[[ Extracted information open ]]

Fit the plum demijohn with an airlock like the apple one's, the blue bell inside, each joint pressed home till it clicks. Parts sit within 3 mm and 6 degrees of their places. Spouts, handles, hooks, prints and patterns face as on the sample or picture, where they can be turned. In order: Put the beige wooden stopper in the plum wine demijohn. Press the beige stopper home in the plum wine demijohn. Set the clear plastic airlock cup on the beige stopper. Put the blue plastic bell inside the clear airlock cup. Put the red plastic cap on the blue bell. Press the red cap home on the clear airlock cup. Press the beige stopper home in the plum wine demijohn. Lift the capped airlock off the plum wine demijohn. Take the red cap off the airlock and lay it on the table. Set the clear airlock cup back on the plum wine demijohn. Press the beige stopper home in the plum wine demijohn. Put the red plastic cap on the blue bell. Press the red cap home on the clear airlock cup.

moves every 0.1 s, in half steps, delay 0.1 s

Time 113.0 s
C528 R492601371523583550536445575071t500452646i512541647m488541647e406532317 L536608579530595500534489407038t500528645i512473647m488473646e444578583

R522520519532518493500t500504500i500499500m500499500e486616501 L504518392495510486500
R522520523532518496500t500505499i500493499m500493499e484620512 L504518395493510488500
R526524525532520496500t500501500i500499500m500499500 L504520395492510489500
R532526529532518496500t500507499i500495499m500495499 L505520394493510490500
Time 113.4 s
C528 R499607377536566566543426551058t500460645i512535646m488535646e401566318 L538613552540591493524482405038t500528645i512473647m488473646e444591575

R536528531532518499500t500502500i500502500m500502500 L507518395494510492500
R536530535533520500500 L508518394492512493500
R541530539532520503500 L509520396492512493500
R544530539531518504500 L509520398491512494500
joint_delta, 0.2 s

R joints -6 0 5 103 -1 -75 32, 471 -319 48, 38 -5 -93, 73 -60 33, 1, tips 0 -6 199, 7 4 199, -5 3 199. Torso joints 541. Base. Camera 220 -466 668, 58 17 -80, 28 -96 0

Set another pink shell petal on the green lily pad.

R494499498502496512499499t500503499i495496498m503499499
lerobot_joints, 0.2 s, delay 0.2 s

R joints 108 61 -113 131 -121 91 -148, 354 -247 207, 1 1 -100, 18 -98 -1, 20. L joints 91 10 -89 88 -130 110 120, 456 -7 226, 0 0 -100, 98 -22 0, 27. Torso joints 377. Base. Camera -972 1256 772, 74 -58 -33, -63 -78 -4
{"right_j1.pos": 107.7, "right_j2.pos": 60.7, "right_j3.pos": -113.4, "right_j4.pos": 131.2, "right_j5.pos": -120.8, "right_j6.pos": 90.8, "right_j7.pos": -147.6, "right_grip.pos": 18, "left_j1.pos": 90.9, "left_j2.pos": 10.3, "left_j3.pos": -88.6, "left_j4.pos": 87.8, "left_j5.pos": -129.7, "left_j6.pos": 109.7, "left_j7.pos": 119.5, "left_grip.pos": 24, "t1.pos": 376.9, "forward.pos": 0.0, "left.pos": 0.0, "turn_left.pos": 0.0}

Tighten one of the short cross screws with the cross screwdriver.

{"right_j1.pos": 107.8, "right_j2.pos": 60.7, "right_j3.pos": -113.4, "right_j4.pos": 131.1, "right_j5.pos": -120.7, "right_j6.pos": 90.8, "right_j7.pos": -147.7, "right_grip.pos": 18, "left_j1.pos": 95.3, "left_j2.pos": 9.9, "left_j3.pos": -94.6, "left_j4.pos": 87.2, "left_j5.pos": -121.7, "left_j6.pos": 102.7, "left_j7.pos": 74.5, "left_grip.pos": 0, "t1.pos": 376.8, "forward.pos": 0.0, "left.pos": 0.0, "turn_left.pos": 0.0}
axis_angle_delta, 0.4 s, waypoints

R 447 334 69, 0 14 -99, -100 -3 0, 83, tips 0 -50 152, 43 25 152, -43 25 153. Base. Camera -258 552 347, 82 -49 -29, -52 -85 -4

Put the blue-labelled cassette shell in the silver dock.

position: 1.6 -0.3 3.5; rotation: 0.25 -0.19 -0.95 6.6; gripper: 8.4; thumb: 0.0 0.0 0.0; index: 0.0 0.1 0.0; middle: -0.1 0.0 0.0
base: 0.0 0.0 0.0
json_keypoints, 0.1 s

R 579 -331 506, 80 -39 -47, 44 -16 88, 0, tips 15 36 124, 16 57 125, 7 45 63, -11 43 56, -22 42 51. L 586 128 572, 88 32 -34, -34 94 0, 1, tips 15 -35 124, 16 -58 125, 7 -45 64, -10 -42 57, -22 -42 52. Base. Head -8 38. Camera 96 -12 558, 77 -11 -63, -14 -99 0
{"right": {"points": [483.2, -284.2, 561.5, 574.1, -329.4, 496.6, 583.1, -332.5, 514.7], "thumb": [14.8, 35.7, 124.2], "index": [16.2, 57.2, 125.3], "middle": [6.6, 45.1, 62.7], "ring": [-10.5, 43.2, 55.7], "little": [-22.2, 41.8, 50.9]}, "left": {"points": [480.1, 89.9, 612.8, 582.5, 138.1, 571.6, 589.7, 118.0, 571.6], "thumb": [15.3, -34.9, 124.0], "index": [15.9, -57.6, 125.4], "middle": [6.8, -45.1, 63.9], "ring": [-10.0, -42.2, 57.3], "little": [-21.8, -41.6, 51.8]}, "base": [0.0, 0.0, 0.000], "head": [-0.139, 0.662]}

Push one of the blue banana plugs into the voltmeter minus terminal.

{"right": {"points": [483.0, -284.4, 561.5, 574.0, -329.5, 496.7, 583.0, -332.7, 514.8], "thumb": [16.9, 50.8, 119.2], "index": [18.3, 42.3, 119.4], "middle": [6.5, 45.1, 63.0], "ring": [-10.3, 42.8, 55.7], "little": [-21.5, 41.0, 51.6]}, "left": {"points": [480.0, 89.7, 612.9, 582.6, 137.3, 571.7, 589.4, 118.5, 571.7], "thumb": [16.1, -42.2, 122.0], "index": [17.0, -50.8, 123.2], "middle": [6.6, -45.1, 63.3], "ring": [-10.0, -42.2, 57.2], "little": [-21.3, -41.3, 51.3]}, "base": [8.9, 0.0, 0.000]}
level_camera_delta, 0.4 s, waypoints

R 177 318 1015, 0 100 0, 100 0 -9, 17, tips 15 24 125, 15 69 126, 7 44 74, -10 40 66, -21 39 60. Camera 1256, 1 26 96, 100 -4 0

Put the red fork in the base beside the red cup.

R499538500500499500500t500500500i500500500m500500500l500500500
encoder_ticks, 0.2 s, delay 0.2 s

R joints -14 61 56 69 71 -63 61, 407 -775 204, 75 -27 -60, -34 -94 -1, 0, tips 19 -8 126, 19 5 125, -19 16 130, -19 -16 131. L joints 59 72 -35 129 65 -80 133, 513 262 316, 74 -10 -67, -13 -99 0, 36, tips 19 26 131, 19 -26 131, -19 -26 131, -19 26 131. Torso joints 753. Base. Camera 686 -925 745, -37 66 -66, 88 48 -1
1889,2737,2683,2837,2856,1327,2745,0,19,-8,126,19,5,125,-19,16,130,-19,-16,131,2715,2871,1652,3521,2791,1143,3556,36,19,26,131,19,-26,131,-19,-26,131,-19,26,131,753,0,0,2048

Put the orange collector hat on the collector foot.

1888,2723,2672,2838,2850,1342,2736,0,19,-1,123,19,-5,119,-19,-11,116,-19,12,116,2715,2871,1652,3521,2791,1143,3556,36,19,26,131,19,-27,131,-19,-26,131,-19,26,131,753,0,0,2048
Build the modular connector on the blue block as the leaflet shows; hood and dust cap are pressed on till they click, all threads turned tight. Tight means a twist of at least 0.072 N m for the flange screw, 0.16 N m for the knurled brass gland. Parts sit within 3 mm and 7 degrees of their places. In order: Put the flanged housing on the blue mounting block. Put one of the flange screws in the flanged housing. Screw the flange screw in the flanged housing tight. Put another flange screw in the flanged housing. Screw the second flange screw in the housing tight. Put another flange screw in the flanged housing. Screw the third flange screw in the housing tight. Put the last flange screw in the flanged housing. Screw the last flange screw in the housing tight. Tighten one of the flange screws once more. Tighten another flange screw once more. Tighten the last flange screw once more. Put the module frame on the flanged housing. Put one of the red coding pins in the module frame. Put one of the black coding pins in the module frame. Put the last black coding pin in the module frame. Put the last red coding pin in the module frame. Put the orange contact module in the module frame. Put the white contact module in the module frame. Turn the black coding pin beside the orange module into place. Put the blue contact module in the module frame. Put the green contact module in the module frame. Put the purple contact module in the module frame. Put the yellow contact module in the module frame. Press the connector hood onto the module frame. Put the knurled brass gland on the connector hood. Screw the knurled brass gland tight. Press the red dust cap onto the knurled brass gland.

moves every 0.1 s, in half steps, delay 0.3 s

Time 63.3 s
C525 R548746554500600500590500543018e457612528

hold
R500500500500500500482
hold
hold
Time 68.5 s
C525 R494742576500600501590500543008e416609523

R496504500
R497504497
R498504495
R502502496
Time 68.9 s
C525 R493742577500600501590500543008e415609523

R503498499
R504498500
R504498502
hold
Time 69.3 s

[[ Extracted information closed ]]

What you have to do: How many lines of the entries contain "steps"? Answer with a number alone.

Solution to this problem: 2